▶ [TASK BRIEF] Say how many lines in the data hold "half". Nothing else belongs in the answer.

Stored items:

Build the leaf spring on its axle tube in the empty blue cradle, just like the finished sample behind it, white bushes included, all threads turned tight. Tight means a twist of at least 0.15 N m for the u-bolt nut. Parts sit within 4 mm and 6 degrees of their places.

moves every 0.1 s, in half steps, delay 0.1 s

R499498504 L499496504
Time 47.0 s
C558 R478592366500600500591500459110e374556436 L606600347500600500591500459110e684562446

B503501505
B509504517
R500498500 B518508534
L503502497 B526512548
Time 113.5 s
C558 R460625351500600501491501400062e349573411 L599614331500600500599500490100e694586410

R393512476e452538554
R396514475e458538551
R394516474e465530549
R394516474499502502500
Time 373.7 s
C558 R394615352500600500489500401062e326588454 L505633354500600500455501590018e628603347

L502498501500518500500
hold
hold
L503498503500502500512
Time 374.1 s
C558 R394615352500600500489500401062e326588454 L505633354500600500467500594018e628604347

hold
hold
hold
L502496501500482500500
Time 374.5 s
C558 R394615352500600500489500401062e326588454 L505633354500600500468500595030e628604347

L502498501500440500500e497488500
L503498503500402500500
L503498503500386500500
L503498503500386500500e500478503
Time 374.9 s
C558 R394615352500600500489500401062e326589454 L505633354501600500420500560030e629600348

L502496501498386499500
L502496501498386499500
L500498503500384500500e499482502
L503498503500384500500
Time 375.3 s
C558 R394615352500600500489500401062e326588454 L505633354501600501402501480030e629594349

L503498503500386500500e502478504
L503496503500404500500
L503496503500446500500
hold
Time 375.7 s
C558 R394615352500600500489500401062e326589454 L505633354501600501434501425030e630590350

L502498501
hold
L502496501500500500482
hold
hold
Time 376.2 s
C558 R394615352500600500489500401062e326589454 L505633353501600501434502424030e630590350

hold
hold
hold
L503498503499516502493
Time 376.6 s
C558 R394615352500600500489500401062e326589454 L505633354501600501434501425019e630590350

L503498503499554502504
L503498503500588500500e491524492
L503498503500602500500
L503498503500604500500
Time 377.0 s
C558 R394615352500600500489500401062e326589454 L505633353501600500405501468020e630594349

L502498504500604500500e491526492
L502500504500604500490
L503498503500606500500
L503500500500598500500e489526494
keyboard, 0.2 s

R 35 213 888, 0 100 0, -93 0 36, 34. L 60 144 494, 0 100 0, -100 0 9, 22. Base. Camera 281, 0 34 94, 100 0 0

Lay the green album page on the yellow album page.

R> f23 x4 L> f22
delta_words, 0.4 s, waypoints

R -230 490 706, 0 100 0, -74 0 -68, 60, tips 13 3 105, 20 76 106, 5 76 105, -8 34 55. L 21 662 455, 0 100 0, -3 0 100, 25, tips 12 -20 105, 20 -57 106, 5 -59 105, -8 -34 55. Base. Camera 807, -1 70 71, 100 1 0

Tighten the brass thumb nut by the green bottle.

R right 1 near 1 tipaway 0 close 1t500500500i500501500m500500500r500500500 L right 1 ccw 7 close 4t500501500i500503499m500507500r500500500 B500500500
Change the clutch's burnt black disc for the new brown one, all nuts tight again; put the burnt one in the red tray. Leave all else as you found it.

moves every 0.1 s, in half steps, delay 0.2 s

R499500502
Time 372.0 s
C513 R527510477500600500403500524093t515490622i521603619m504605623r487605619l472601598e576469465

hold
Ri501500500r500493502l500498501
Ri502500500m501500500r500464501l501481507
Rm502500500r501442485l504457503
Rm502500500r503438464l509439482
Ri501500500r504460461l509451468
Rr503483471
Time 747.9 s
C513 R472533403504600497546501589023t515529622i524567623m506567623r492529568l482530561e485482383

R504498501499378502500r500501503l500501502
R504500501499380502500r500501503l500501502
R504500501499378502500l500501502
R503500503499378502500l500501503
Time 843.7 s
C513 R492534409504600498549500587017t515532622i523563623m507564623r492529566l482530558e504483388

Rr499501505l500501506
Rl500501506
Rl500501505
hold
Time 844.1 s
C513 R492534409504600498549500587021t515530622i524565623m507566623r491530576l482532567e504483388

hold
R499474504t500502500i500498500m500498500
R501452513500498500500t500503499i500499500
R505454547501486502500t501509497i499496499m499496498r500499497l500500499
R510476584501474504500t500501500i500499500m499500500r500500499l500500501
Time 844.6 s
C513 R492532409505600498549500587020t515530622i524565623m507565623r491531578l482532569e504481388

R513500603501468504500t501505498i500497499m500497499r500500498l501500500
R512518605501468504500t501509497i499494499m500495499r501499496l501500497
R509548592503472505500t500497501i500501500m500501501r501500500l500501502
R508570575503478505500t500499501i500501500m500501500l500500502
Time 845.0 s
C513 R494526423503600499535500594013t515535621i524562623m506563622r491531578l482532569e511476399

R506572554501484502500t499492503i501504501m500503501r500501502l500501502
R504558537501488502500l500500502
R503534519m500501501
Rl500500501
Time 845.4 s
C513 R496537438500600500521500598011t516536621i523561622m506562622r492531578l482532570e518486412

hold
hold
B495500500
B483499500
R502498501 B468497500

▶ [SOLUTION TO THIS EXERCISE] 2